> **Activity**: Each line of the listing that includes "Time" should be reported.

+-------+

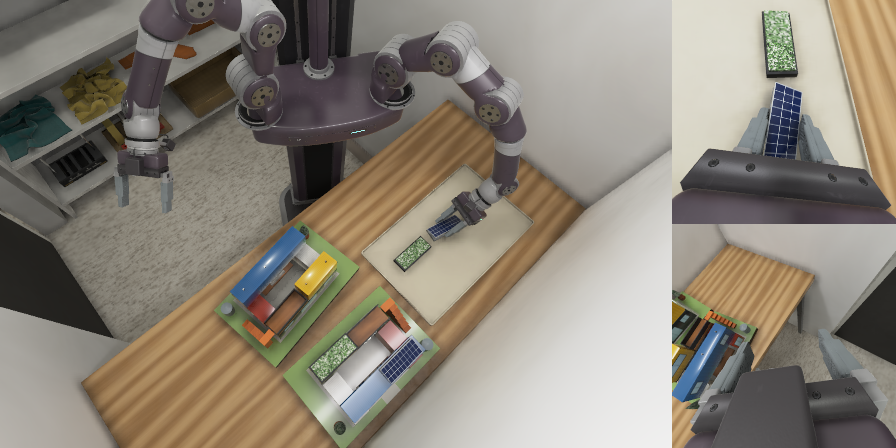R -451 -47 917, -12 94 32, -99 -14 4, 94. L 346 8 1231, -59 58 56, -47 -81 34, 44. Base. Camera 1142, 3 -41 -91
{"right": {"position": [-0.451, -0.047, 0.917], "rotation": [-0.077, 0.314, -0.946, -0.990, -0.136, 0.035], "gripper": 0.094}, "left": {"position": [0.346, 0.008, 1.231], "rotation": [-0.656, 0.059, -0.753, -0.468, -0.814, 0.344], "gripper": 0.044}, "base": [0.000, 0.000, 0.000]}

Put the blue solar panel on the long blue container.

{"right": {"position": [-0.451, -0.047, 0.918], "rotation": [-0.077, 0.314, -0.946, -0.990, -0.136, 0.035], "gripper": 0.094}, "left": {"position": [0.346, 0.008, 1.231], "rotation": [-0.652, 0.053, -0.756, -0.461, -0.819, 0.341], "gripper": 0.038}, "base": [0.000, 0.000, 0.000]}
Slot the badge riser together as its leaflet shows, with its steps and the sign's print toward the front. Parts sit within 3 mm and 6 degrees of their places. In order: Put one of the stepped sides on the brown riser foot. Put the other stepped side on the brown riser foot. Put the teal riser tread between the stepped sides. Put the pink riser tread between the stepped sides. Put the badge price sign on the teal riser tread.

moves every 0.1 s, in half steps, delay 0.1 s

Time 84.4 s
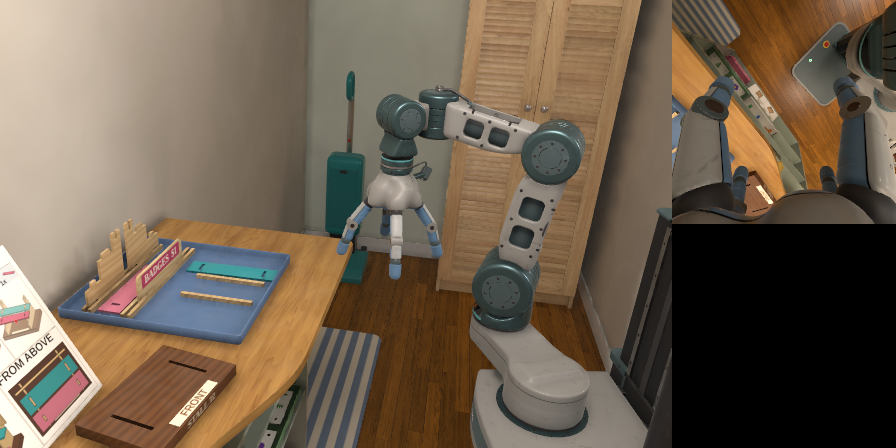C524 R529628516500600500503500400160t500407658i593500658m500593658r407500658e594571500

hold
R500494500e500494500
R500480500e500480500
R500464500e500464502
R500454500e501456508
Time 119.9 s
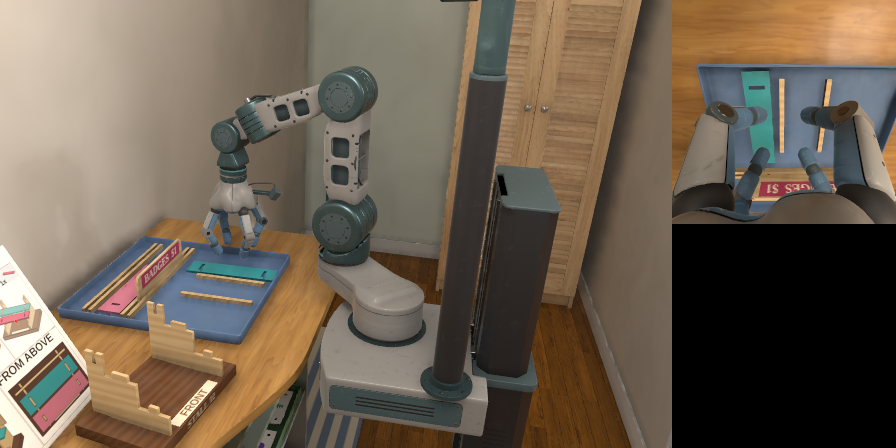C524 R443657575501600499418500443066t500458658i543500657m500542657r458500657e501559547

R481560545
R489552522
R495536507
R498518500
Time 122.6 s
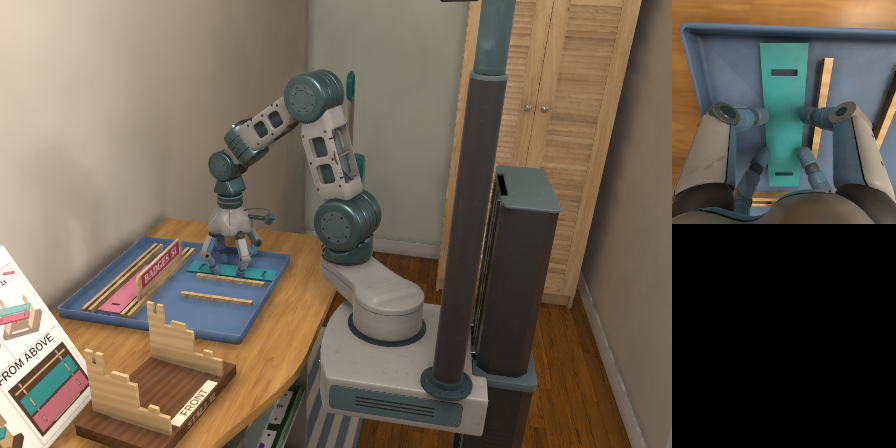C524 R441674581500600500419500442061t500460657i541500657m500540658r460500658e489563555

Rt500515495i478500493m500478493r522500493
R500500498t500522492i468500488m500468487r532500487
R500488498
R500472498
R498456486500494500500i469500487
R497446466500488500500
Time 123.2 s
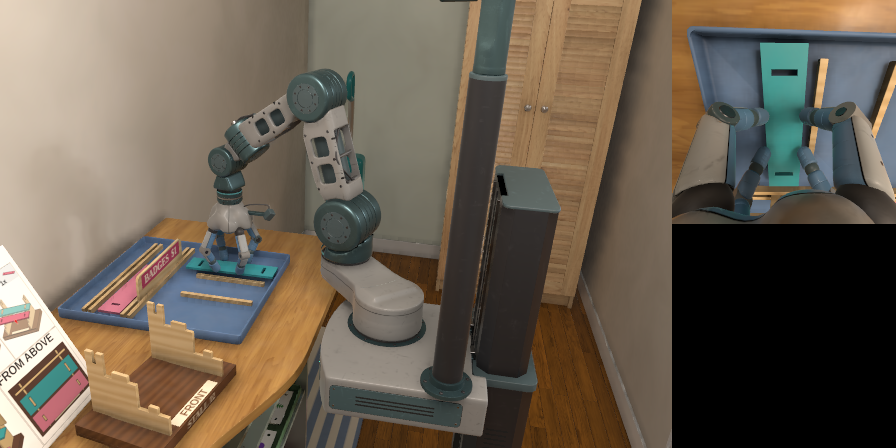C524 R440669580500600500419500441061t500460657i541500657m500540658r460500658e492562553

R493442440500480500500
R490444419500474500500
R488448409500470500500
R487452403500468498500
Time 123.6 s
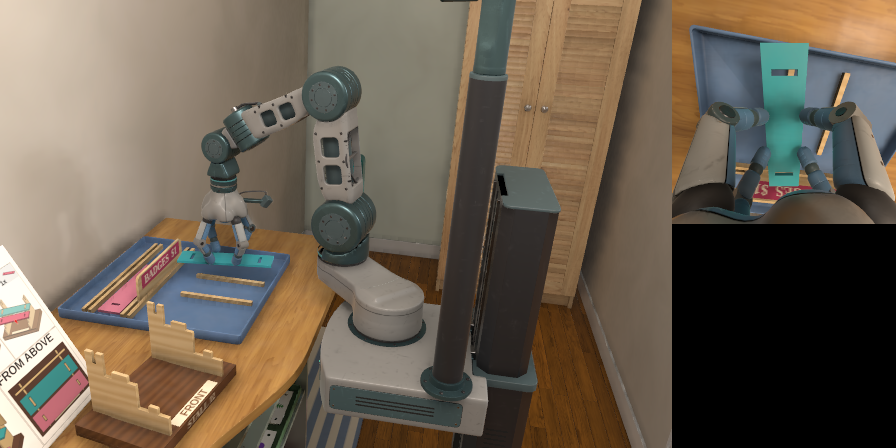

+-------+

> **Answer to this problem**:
Time 84.4 s
Time 119.9 s
Time 122.6 s
Time 123.2 s
Time 123.6 s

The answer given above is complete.